NEW ORLEANS — The owner of the drilling rig that exploded at the outset of the 2010 Gulf of Mexico oil spill catastrophe started its defense Monday at a trial designed to determine the disaster's causes and assign fault to the companies involved.
Transocean Ltd. called its first witness, well control expert Calvin Barnhill, on the 13th day of the trial. Transocean president and CEO Steven Newman was scheduled to testify Tuesday.
U.S. District Judge Carl Barbier already has heard testimony by more than a dozen witnesses called by the Justice Department and attorneys for Gulf Coast businesses and residents who claim the spill cost them money. The plaintiffs' lawyers still expect to call another witness to the stand this week, an employee of cement contractor Halliburton.
Tranoscean's witnesses could take up the rest of the trial's fourth week. Halliburton and Macondo well owner BP PLC plan to call their own witnesses after Transocean finishes.
The judge is hearing the case without a jury and — barring a settlement — could decide how much more money BP and its contractors owe for their roles in the catastrophe. BP could be on the hook for nearly $18 billion in penalties under the Clean Water Act if the judge finds that it acted with "gross negligence."
The explosion on the Deepwater Horizon rig in the Gulf of Mexico on April 20, 2010, killed 11 workers and led to the nation's worst offshore oil spill.
After a plaintiffs' expert finished testifying Monday, BP attorney Andy Langan asked Barbier to rule that the plaintiffs haven't proved the London-based oil giant acted with gross negligence or willful misconduct. Barbier said he wasn't ready to rule on that request yet.

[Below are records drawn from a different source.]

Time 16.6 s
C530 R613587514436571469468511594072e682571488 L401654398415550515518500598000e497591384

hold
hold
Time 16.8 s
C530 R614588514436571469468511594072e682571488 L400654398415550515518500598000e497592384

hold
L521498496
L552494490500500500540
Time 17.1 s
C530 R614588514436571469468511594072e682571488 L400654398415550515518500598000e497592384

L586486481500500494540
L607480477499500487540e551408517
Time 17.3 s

M-I LLC, BP's drilling fluids contractor on the Macondo well, asked the judge on Monday to dismiss all of the plaintiffs' claims against the company. M-I attorneys argued the plaintiffs haven't presented any evidence that M-I made any decision that led to the blowout. Barbier didn't immediately rule on M-I's request, either.

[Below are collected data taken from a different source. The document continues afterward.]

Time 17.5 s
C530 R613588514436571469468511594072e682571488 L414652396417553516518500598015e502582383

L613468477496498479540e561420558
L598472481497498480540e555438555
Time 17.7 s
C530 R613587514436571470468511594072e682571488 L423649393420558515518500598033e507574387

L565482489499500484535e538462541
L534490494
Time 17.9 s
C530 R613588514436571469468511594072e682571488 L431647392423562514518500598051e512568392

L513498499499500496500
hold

The plaintiffs' attorneys have accused BP and its contractors of cutting corners and sacrificing safety in a rush to save time and money on a project that was behind schedule and millions of dollars over budget. BP leased the rig from Swiss-based Transocean.
Barnhill, a petroleum engineer, testified Monday that Tranocean's drilling crew was properly trained in accordance with industry standards. He described the Deepwater Horizon as a "state-of-the-art" rig that drilled at depths few others ever had.
Geoff Webster, a marine safety expert whose testimony for the plaintiffs ended Monday, concluded that Transocean failed to adequately train crew members or properly maintain the rig.
Barnhill also testified that BP ultimately was responsible for determining whether the results of a crucial safety test were properly interpreted on the day of the blowout.
Two BP rig supervisors, Robert Kaluza and Donald Vidrine, are charged with manslaughter in the 11 rig workers' deaths and await a separate trial. An indictment last year accuses Kaluza and Vidrine of botching the safety test and disregarding abnormally high pressure readings that should have been glaring signs of trouble just before the explosion.